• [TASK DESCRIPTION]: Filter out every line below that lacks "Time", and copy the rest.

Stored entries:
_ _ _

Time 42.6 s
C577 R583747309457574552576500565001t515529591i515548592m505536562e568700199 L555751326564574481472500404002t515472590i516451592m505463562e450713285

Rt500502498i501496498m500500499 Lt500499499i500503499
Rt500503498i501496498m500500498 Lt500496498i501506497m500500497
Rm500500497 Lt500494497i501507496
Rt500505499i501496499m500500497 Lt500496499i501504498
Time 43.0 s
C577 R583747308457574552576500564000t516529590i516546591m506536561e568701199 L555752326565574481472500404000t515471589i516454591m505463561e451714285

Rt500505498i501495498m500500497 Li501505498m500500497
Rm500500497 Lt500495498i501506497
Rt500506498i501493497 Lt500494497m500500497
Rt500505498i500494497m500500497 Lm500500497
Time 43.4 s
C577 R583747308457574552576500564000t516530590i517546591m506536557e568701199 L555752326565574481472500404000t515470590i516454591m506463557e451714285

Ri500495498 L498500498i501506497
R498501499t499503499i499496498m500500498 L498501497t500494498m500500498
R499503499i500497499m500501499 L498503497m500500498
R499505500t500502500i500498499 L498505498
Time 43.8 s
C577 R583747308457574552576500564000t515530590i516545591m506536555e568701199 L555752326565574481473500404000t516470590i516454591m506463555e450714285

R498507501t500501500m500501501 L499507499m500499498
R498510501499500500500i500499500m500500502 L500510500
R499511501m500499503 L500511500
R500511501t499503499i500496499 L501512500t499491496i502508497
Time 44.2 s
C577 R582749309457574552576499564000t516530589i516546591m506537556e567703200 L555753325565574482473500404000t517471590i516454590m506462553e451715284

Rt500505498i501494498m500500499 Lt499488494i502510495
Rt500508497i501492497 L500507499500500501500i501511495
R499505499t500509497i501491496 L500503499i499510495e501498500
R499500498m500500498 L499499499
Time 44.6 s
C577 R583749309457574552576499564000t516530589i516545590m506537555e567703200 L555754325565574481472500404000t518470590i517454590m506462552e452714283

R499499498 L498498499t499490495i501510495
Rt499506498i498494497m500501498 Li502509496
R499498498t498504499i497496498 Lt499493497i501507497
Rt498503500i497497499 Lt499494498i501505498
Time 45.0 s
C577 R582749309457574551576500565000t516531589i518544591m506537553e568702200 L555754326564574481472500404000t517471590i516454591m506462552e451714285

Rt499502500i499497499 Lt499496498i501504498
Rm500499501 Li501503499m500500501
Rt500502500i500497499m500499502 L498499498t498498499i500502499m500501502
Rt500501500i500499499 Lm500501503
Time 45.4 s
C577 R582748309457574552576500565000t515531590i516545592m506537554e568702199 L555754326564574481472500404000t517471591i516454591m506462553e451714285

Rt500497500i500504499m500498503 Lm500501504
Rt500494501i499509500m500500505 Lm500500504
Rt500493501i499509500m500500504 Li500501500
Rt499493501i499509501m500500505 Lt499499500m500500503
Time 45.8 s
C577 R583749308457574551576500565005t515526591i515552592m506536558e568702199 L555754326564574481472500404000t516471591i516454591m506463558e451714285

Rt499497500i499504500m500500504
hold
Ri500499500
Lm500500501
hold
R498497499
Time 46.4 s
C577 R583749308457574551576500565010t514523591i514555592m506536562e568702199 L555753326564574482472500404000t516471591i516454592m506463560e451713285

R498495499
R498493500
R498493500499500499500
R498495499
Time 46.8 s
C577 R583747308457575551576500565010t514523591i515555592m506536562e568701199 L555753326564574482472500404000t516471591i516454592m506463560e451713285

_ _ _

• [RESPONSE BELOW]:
Time 42.6 s
Time 43.0 s
Time 43.4 s
Time 43.8 s
Time 44.2 s
Time 44.6 s
Time 45.0 s
Time 45.4 s
Time 45.8 s
Time 46.4 s
Time 46.8 s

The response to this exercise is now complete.